Since 2001, it has become a very common household vegetable in southern Taiwan. The main cultivation areas are Erlun and Xiluo in Yunlin County, which are major leafy vegetable production regions in Taiwan. The daily market trading volume is about 2 to 3 metric tons.

In addition to being mistakenly called “mainland girl,” the company once named this emerging vegetable “youmaicai” (oil wheat vegetable). However, in Hong Kong and Macau, “youmaicai” actually refers to Taiwanese lettuce, which is commonly called “wozicai” in Taiwan.

Traditional lettuce was often used only as a decorative base for seafood dishes because of its poor texture and was usually not eaten. However, Fushan lettuce is an improved variety of lettuce with large green leaves and a sweet, crisp texture, making it widely popular.

In addition, because it does not easily change color and is inexpensive, it has become one of the common vegetables found in hot pot restaurants and snack shops in Taiwan.

== The name correction movement in Taiwan ==
In March 2017, students including Zeng Pinxuan from the Graduate Institute of Arts and Humanities Education at National Taipei University of the Arts launched the “Fushan Lettuce Name Correction Movement”. They called on the public and shop owners in Taiwan to replace the commonly used nickname “mainland girl” with the proper name “Fushan lettuce,” in order to remove the association between the vegetable's name and women from mainland China.

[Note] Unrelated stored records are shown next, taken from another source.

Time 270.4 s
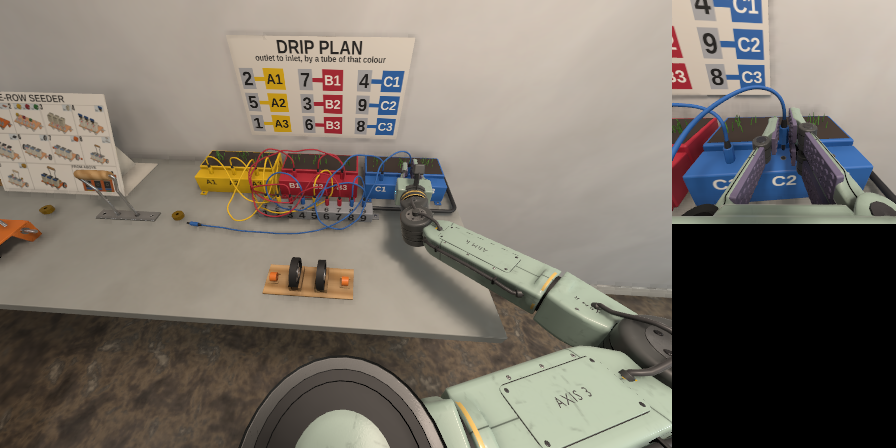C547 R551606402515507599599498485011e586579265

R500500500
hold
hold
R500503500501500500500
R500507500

Taiwanese sociologist Li Mingcong also responded in support of the movement, stating that such a name could be considered a form of harassment toward women from mainland China living in Taiwan. Even if it did not amount to discrimination, it was still a frivolous and disrespectful term toward these women.

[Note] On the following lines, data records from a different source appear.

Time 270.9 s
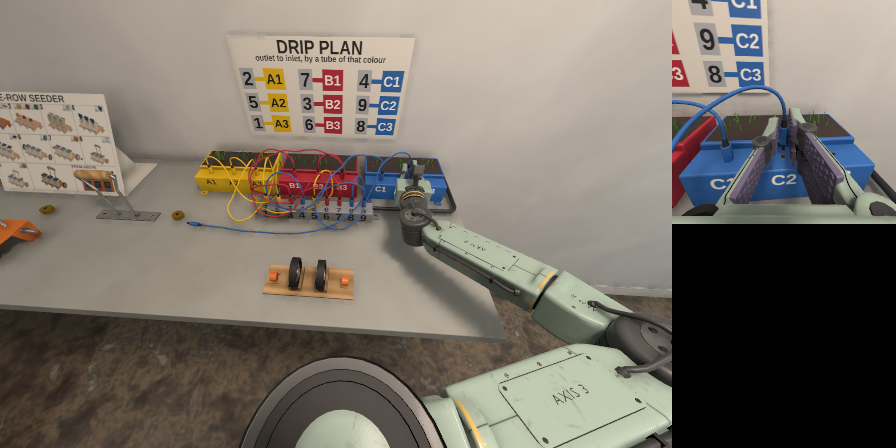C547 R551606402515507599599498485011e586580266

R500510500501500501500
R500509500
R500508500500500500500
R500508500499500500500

In November 2018, the Council of Agriculture of the Executive Yuan, the highest authority for agricultural affairs in Taiwan, officially responded to this issue for the first time on behalf of the Taiwanese government. It called on the public to use the correct name “Fushan lettuce,” stating that the term “mainland girl” carries discriminatory implications for women from mainland China, especially spouses from the mainland. It recommended using “Fushan lettuce” or “mainland A-cai” (lettuce, wozicai) instead, and advised against using the term “mainland girl”.